Systems and methods of color correction for colorimetric measurements are described herein. An example method includes receiving an image of a color reference board, the color reference board including a sample region, a calibration region, and a plurality of coded markers. The method includes obtaining, using the image, a plurality of respective color values associated with the at least one color stripe and the object of interest; determining a first model based on respective coordinates associated with the coded markers; transforming, using the first model, the respective color values and a coordinate grid associated with the object of interest into a plurality of respective adjusted color values and an adjusted coordinate grid associated with the object of interest; and correcting, using a second model, the respective adjusted color values associated with the object of interest to obtain a plurality of respective corrected color values associated with the object of interest.

Description

SYSTEMS AND METHODS OF COLOR CORRECTION FOR COLORIMETRIC MEASUREMENTS
CROSS-REFERENCE TO RELATED APPLICATIONS
[0001] This Application claims the benefit of U.S. provisional patent application No. 63/378,540 filed on October 6, 2022, and titled "SYSTEMS AND METHODS OF COLOR CORRECTION FOR COLORIMETRIC MEASUREMENTS," the contents of which are expressly incorporated herein by reference in their entirety.
BACKGROUND
[0002] Quantifying the colors of objects is useful in a wide range of applications, including medical diagnosis, agricultural monitoring, and food safety. Accurate colorimetric measurement of objects is a laborious process normally performed through a color matching test in the laboratory. A promising alternative is to use digital images for colorimetric measurement, due to its portability and ease of use. However, the image-based measurements suffer from errors caused by the non-linear nature of the image formation processes and unpredictable environmental lighting. Solutions to this problem often perform relative color correction among multiple images through discrete color reference boards, which may yield biased correction results due to the lack of continuous observation.
SUMMARY
[0003] Systems and methods of color correction for colorimetric measurements are described herein. An example method includes receiving an image of a color reference board, where the color reference board includes a sample region, a calibration region, and a plurality of coded markers. The sample region is configured to receive an object of interest, and the calibration region includes at least one color stripe. The method also includes obtaining, using the image, a plurality of respective color values associated with the at least one color stripe and the object of interest; and determining a first model based on respective coordinates associated with the coded markers. Additionally, the method includes transforming, using the first model, the respective color values and a coordinate grid associated with the object of interest into a plurality of respective adjusted color values and an adjusted coordinate grid associated with the object of interest. The method further includes correcting, using a second model, the respective adjusted color values associated with the object of interest to obtain a plurality of respective corrected color values associated with the object of interest.

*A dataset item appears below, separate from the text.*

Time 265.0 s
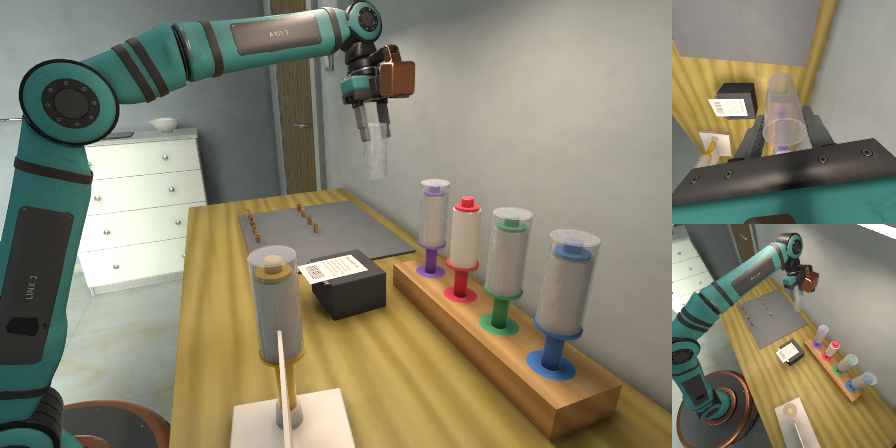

[0004] In some implementations, the computer-implemented method, further includes: performing, using the respective corrected color values associated with the object of interest, a colorimetric measurement.
[0005] In some implementations, the first model is an imaging device coordinate system transformation model.
[0006] In some implementations, the second model is a spatial varying coefficient model (SVCM).
[0007] In some implementations, the second model is a 1st or 2nd order SVCM.
[0008] In some implementations, the sample region is arranged centrally with respect to the calibration region.
[0009] In some implementations, respective color values associated with the at least one color stripe represent a sampling of a color space. [0010] In some implementations, the color space is defined as a hue, saturation, and value (HSV) space.
[0011] In some implementations, the coded markers include an ArUco marker.
[0012] In some implementations, the at least one color stripe extends between a pair of the coded markers.
[0013] In some implementations, the computer-implemented method further includes: determining, using the coded markers, an optimal image-capture pose relative the color reference board in a three-dimensional (3D) space.
[0014] In some implementations, the optimal image-capture pose is determined by minimizing an effect of reflectance on image capture.
[0015] In some implementations, the optimal image-capture pose is approximately parallel to the color reference board.
[0016] In some implementations, the computer-implemented method further includes: providing an image capture instruction to a user in response to determining the optimal image-capture pose.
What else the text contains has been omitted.